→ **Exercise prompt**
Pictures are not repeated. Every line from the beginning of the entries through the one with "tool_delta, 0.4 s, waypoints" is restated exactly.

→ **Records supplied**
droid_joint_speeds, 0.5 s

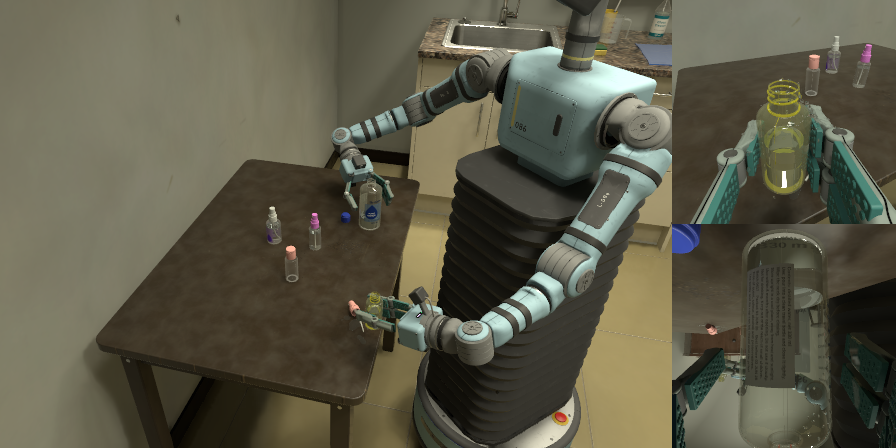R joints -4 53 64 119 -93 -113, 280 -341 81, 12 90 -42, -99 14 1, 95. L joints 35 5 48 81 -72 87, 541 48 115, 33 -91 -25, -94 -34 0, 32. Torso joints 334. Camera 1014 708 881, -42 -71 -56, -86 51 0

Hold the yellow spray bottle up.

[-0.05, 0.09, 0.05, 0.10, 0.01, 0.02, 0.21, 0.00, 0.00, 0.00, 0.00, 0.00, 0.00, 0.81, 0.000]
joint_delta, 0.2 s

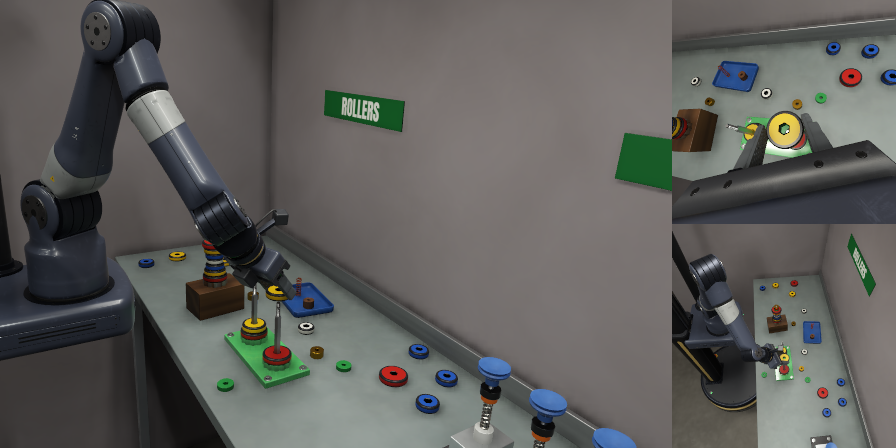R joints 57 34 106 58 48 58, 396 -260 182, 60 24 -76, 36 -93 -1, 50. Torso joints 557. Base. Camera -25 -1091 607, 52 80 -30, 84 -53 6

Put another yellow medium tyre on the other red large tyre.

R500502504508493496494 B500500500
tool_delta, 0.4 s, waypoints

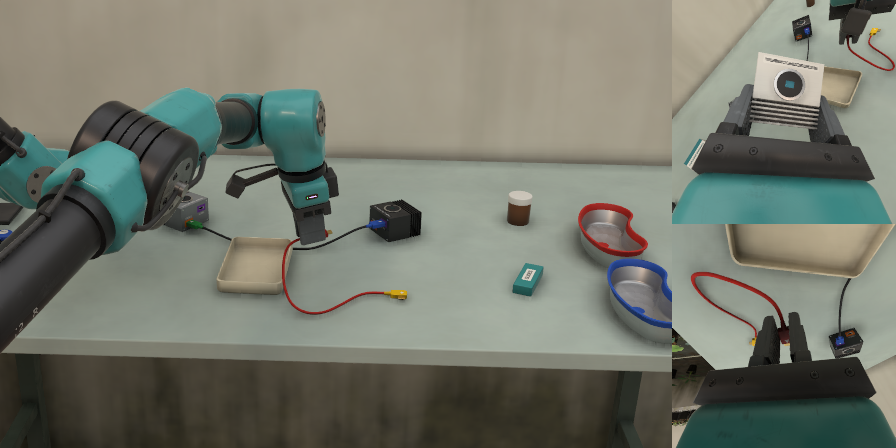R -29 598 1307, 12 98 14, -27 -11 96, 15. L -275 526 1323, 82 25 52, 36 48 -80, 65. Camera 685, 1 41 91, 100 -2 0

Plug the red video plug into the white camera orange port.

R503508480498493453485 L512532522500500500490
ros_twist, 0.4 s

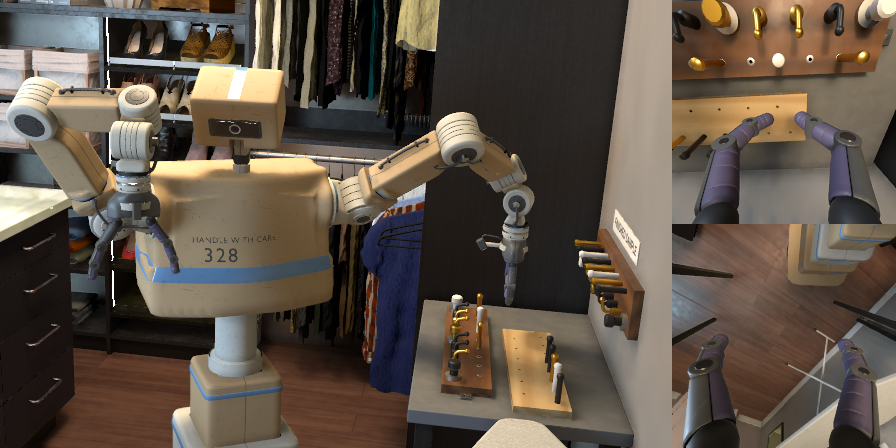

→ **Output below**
droid_joint_speeds, 0.5 s

R joints -4 53 64 119 -93 -113, 280 -341 81, 12 90 -42, -99 14 1, 95. L joints 35 5 48 81 -72 87, 541 48 115, 33 -91 -25, -94 -34 0, 32. Torso joints 334. Camera 1014 708 881, -42 -71 -56, -86 51 0

Hold the yellow spray bottle up.

[-0.05, 0.09, 0.05, 0.10, 0.01, 0.02, 0.21, 0.00, 0.00, 0.00, 0.00, 0.00, 0.00, 0.81, 0.000]
joint_delta, 0.2 s

R joints 57 34 106 58 48 58, 396 -260 182, 60 24 -76, 36 -93 -1, 50. Torso joints 557. Base. Camera -25 -1091 607, 52 80 -30, 84 -53 6

Put another yellow medium tyre on the other red large tyre.

R500502504508493496494 B500500500
tool_delta, 0.4 s, waypoints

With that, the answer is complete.